Q 22) What has changed from private preview to limited public preview regarding data flows?

Some of the things that have changed are mentioned below:

  • There is no need to bring your own Azure Databricks clusters now.
  • Data Factory will handle cluster creation and deletion.
  • We can still use Data Lake Storage Gen 2 and Blob Storage to store these files. You may use the appropriate linked services. You may also use associated services that are appropriate for the services of the storage engines.
  • Blob dataset and Azure Data Lake gen 2 storage split into delimited text and Apache Parquet dataset.

Q 23) Data Factory supports two types of compute environments to execute the transform activities. What are those?

Let’s take a look at the types.

  • On-Demand Computing Environment – This is a fully managed environment provided by ADF. This type of calculation creates a cluster to perform the transformation activity and automatically deletes it when the activity is complete. 
  • Bring your own environment – In this environment, use ADF to manage your computing environment yourself.

Q 24) What is Azure SSIS Integration Runtime?

Azure SSIS Integration is a fully managed cluster of virtual machines hosted in Azure and designed to run SSIS packages in your data factory. You can scale up SSIS nodes simply by configuring the node size, or you can scale out by configuring the number of nodes in the virtual machine cluster.

Q 25) What is required to execute an SSIS package in Data Factory?

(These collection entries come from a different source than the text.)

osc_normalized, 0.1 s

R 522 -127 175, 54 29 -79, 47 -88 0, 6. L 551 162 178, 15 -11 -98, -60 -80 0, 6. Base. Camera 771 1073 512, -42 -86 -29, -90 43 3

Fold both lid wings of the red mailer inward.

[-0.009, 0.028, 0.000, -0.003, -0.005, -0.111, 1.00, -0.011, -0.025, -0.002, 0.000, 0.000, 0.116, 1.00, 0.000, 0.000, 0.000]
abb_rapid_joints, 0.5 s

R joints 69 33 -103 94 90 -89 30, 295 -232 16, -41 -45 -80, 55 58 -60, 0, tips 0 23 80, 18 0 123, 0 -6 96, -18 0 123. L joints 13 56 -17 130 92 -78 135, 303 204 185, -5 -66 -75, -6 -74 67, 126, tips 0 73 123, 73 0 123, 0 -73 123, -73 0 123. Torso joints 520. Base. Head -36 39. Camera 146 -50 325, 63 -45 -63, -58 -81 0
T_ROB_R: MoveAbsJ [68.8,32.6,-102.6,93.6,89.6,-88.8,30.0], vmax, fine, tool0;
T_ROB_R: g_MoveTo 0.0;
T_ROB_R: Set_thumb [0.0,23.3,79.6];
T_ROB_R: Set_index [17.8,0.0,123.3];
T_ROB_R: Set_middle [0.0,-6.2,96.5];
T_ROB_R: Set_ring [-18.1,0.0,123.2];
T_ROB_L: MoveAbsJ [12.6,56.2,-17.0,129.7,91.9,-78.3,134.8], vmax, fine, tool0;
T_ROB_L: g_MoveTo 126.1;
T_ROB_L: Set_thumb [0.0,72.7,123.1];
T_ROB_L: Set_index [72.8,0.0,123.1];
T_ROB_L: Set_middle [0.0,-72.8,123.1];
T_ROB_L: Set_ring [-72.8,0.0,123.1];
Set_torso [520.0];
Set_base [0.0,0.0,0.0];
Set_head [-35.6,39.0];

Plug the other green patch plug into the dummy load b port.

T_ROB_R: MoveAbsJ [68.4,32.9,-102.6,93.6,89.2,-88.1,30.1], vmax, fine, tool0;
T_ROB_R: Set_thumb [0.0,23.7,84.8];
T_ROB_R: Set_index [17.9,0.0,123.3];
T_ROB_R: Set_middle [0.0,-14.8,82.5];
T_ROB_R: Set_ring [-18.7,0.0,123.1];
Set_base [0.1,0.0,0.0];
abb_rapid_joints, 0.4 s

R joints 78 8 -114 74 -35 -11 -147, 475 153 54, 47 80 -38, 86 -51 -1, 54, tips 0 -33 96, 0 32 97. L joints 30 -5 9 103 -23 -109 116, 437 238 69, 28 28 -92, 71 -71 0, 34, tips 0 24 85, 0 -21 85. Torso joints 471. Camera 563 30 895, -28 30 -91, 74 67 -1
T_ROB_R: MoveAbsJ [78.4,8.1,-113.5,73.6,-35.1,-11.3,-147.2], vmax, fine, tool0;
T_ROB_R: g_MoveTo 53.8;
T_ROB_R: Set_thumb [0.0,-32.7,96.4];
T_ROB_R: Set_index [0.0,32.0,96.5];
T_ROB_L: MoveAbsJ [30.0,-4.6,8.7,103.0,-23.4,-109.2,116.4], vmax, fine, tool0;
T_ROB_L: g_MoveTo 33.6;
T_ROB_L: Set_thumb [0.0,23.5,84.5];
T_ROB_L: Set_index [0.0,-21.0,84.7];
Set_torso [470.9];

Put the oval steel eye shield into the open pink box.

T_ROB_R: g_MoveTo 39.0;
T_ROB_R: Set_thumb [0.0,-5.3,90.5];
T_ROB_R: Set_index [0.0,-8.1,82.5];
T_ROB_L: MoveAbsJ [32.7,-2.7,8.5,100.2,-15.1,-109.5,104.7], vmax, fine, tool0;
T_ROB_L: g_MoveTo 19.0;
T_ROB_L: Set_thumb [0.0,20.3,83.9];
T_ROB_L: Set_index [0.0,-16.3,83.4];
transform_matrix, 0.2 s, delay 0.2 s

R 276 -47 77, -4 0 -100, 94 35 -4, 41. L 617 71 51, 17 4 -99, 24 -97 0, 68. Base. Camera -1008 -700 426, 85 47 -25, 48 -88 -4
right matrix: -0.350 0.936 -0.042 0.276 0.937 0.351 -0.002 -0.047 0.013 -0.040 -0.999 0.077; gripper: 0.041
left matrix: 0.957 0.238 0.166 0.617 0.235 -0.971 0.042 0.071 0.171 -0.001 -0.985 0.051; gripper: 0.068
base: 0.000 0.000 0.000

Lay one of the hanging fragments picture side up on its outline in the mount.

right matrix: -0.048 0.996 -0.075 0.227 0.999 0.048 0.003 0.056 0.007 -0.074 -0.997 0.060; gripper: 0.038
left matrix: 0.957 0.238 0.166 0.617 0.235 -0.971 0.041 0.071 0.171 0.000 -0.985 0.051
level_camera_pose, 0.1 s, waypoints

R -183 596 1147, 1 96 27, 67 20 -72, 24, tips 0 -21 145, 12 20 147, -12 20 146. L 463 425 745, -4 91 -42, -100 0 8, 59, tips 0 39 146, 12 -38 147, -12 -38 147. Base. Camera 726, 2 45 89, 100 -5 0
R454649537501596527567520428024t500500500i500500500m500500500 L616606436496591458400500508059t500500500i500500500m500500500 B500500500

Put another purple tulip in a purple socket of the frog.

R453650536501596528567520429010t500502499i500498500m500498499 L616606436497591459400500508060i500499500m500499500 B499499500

You need to create an SSIS integration runtime and SSIS database catalog hosted on an Azure SQL database or an Azure SQL managed instance.

Also Check: Microsoft Certification Roadmap 2023.

Q 26) Do I need coding knowledge for Azure Data Factory?

No, coding knowledge is not required for Azure Data Factory. With Azure Data Factory, you can leverage its 90 built-in connectors and mapping data flow activities to transform data without the need for programming skills or knowledge of Spark clusters. It enables you to create workflows efficiently and quickly, simplifying the data integration and transformation process.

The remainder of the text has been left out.